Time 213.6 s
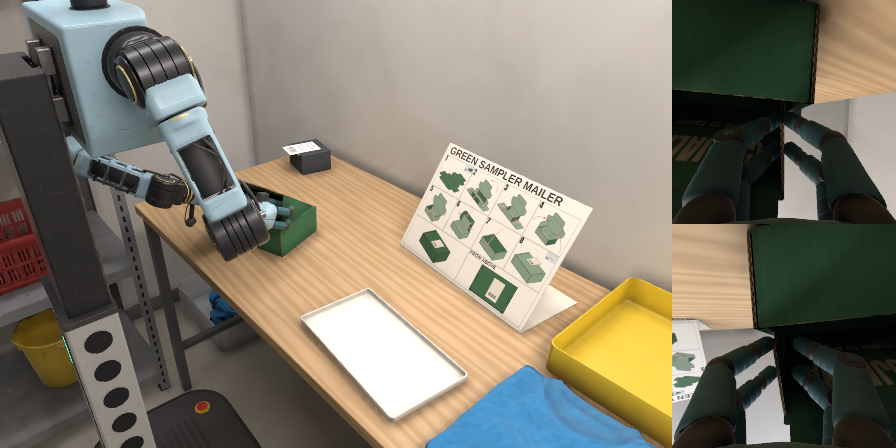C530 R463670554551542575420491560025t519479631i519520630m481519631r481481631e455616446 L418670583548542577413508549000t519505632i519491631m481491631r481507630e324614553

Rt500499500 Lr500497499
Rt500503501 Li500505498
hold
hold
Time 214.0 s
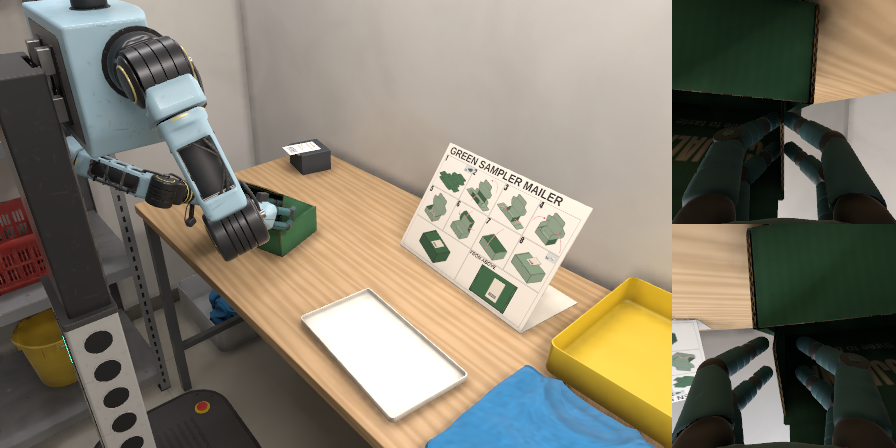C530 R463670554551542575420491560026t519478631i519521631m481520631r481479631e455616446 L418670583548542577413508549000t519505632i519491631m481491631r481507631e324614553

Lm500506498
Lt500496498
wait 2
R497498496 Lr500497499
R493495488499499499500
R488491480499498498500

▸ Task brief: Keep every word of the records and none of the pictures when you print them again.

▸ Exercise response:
Time 213.6 s
C530 R463670554551542575420491560025t519479631i519520630m481519631r481481631e455616446 L418670583548542577413508549000t519505632i519491631m481491631r481507630e324614553

Rt500499500 Lr500497499
Rt500503501 Li500505498
hold
hold
Time 214.0 s
C530 R463670554551542575420491560026t519478631i519521631m481520631r481479631e455616446 L418670583548542577413508549000t519505632i519491631m481491631r481507631e324614553

Lm500506498
Lt500496498
wait 2
R497498496 Lr500497499
R493495488499499499500
R488491480499498498500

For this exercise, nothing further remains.